## help with homework 12.57

905084274
Posts: 42
Joined: Fri Sep 28, 2018 12:22 am

### help with homework 12.57

can someone explain step by step how you solve 12.57 6th edition. I think the solutions manual is incorrect or is just confusing...

Posts: 37
Joined: Mon Apr 23, 2018 3:00 am

### Re: help with homework 12.57

For part a, you're given that the pH of 0.10 M HCLO2 is 1.2. pH is -log[H3O+], so to solve for [H3O+] you have to do 10^-pH. In this case, it would be 10^-1.2=0.06 M H3O+. Then, you solve for the Ka (acidity constant), which is (0.06^2)/(0.1-0.06). The pKa is the -log of your Ka value.

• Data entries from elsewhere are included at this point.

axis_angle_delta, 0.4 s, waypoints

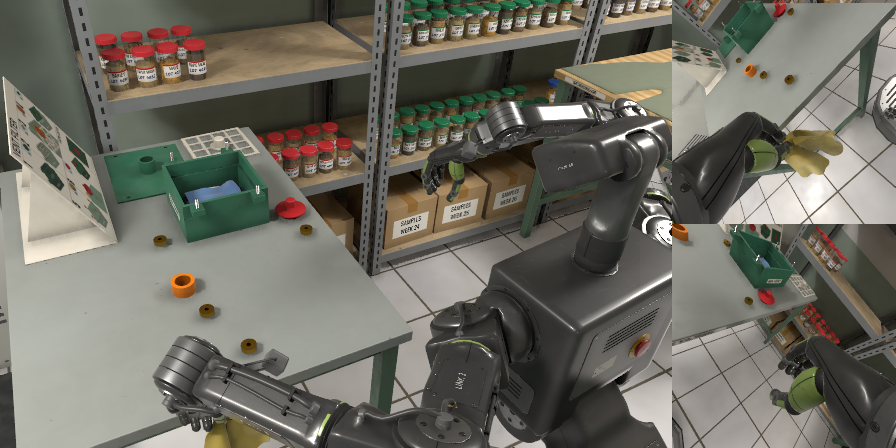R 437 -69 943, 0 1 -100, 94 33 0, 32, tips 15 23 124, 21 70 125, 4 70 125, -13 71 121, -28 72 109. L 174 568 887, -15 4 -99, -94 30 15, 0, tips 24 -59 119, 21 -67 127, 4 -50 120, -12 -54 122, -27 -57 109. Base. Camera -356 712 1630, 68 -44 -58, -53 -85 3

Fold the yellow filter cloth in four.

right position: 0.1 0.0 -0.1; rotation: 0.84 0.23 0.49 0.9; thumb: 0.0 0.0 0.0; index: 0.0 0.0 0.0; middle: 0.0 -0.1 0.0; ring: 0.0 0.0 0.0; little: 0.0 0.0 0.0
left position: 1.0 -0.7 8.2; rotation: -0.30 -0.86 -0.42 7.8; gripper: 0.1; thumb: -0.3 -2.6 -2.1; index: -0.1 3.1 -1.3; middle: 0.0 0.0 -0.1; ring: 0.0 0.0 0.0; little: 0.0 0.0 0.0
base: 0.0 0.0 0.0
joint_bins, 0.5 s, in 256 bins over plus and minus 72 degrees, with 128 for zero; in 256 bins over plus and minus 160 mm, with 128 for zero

Part b is the exact same process except [OH-] because C3H7NH2 is a base. Hope that helps!

Mukil_Pari_2I
Posts: 87
Joined: Fri Sep 28, 2018 12:29 am

### Re: help with homework 12.57

Madeline Ho 1C wrote:For part a, you're given that the pH of 0.10 M HCLO2 is 1.2. pH is -log[H3O+], so to solve for [H3O+] you have to do 10^-pH. In this case, it would be 10^-1.2=0.06 M H3O+. Then, you solve for the Ka (acidity constant), which is (0.06^2)/(0.1-0.06). The pKa is the -log of your Ka value. Part b is the exact same process except [OH-] because C3H7NH2 is a base. Hope that helps!

Do we also only use 1 sf throughout the calculation bc the pH has one sf or do we do take into account the sfs at the end?